For some bullshit reason, milo is considered a cardinal sin in professional circles. Rissoles are the same, yet we do do rissoles, we just call them koftas.
Hot chocolate is what got me stuck into creating something special out of this Aussie household stable after my boss enquired about maybe doing something to attract customers over winter!

The suggestion of Milo only got me a frown, though.
There’s a good reason why a bald pommie guy call Heston wrote about the effect that a cup of hot chocolate has on someone in one of his books I had a browse through a while back, The fat duck cookbook!
How nice is a warm, hot chocolate brew once you have returned home from splitting wood or fishing on a shitty Tasmanian winter day?
I enjoyed a fair few growing up, mainly after ferreting, fishing, or splitting wood, and they always hit the spot.
When we were kids, if it wasn’t raining, or you had no homework to do, you were outside, usually moving around as much as possible to get the body fire place pumping, all the while trying not to freeze as the arctic winds rolled through you!
It wasn’t hot chocolate we were sipping when we came back it inside though, it was milo.
I’m sure most people can attest, well, anyone that grew up before the current technological revolution. Winters were and are cold and hazardous, and you had to suck it up. All the while, it is actually good for you.

While are immune systems are better suited to having to suck up a bit of cold weather in order to make us stronger when we grow up.

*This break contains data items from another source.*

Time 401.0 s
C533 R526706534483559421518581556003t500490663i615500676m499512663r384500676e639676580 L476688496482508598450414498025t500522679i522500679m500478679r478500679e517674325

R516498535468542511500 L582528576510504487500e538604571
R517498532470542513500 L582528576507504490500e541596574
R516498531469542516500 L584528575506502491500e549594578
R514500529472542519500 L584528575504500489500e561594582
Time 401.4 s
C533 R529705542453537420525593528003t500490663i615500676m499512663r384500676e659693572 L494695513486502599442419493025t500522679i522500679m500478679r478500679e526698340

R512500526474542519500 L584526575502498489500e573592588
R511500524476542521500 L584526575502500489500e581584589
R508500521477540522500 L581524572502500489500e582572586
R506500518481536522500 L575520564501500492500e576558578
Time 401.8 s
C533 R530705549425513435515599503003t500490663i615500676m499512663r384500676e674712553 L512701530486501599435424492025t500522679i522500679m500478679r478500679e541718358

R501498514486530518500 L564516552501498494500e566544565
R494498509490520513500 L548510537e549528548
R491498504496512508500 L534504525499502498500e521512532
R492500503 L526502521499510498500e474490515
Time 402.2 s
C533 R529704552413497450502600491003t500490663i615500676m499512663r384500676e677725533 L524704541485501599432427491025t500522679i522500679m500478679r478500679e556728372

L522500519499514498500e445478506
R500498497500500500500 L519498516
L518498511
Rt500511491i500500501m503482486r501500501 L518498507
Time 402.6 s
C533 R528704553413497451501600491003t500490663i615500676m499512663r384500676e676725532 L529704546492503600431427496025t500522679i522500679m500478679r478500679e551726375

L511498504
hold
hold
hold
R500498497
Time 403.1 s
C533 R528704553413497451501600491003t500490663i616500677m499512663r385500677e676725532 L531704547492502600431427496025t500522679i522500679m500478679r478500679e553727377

There is surely some sort of sociological connection to a warm cuppa on a cold day, though, apart from just getting some sort mobility or warmth back into your purple fingers when you get home!

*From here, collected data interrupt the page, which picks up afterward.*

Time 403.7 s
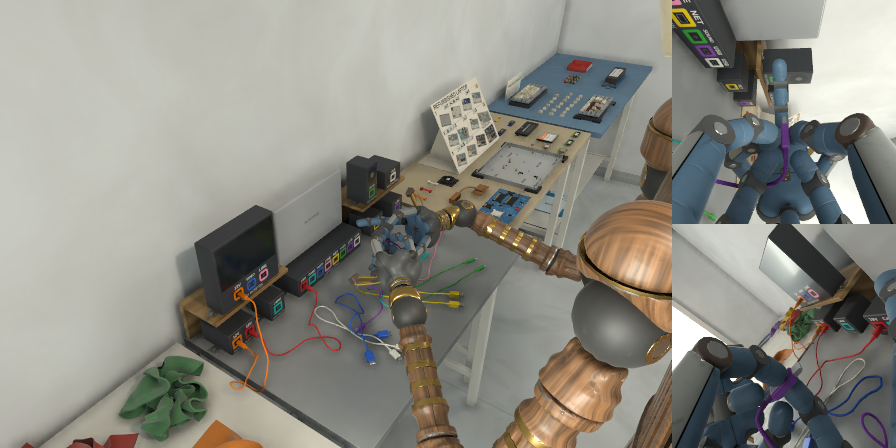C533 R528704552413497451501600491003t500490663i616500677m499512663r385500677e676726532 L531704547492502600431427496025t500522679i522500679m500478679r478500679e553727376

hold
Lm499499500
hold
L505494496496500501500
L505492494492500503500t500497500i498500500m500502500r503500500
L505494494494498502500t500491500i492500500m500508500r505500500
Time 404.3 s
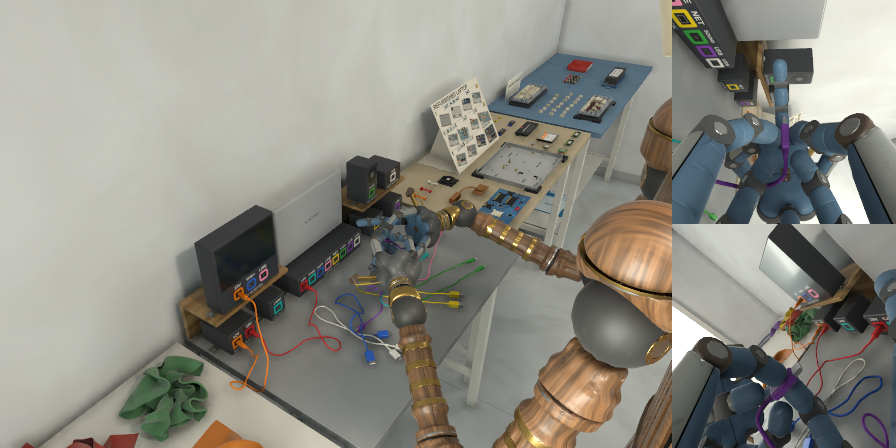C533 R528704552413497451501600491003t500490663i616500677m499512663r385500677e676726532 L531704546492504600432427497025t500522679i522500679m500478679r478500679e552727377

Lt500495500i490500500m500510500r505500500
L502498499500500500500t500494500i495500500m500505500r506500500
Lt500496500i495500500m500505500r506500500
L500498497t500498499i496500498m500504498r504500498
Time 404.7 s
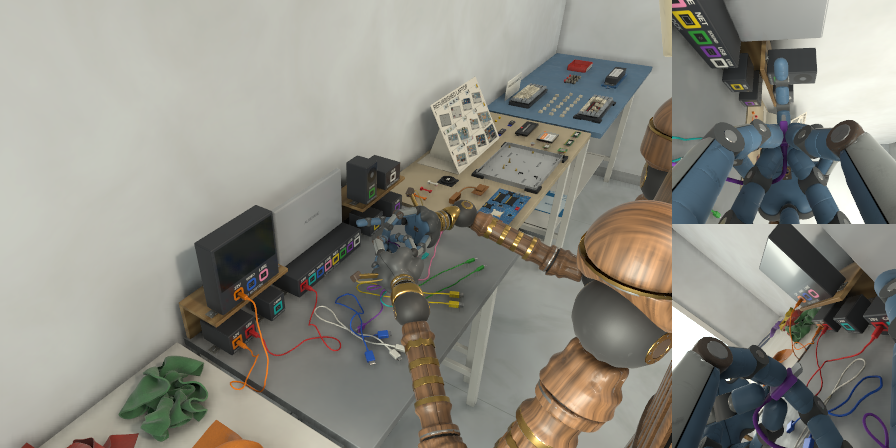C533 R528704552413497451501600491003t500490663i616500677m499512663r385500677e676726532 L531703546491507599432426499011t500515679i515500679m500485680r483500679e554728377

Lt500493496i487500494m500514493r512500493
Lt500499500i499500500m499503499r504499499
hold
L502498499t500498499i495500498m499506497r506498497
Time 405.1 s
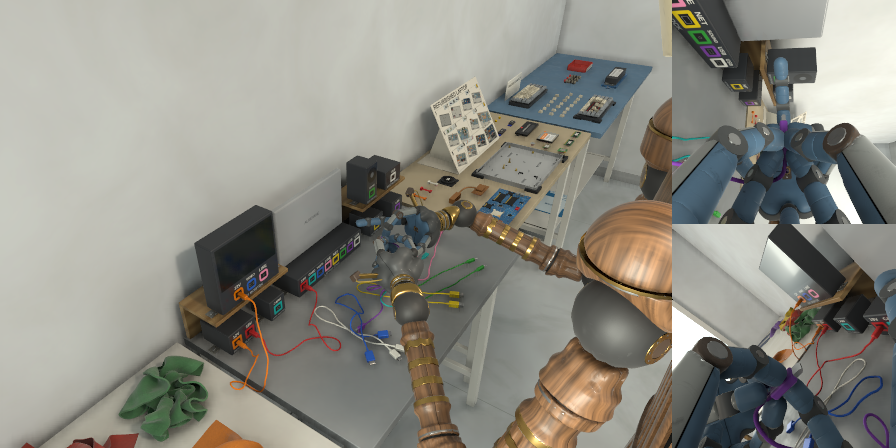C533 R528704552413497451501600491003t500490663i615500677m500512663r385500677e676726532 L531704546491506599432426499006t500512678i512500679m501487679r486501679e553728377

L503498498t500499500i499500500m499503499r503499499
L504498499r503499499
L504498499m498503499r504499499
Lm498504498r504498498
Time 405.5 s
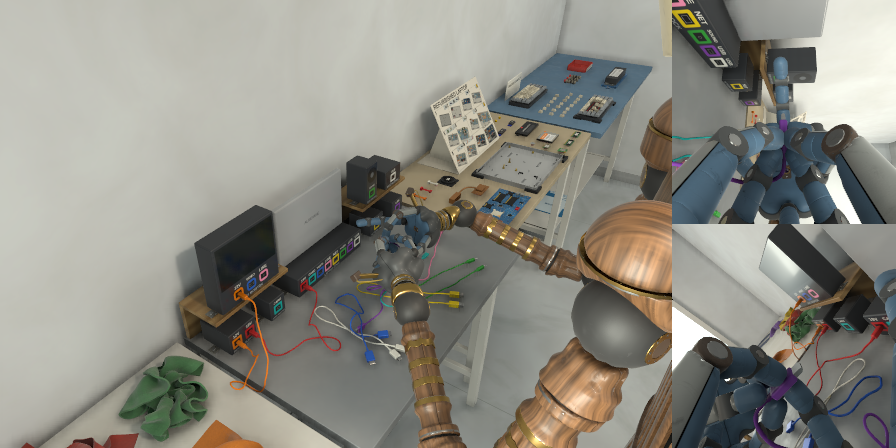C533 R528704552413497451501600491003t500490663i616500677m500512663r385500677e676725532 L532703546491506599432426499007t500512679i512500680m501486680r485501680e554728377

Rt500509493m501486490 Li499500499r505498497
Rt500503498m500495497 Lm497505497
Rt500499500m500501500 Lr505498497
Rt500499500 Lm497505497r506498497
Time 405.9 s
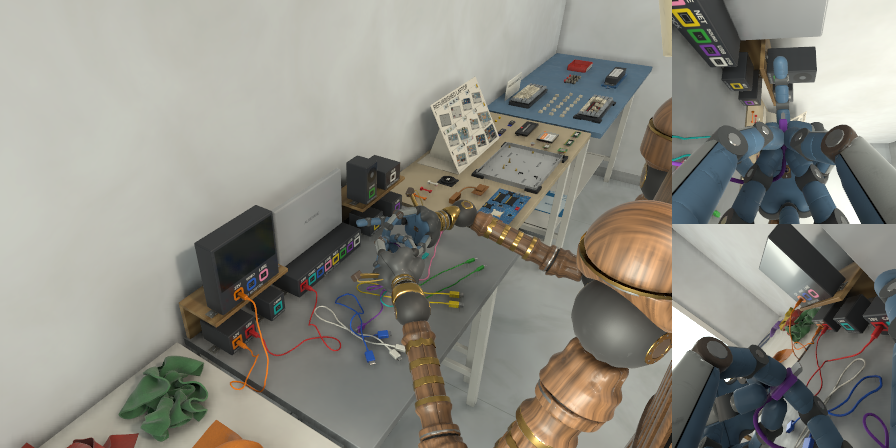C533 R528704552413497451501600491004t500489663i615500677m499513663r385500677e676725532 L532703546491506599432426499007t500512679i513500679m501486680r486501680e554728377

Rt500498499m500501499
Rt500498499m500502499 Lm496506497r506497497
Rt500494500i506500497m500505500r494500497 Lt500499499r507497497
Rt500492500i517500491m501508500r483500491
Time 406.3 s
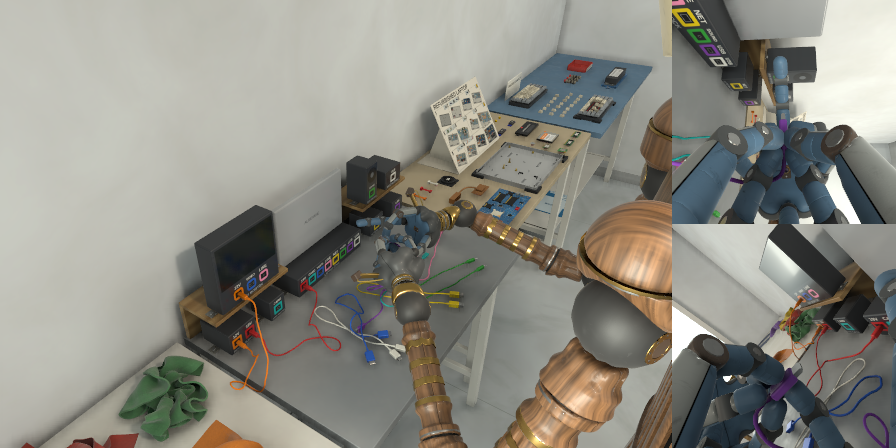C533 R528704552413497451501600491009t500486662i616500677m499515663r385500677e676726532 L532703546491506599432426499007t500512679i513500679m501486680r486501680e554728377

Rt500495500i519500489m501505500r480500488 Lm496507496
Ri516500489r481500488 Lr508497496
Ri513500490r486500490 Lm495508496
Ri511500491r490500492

When you finally got inside, there was typically nothing better than a hot cup of Milo!
I have worked in a few places that liked to do numerous types of flavoured hot and sweet beverages. They were always popular, yet I never came across a cup of milo for $3 on any drinks board.
My ex-wife was a pretty handy barista, and we were pretty popular up in Georgetown for tricked out hot chocolates. All different kinds of berry hot chocolates! They sold well and gave the place a different element to others around the local landscape!
Most places these days have their hands full with 16 different milk varieties these days, but I think milo would be a solid option to have on a few drinks boards. Plus it is traditionally Australian.
Good food is all about good times, and I’m sure most Aussies can relate to good times with a BIG spoon and a tin of Milo!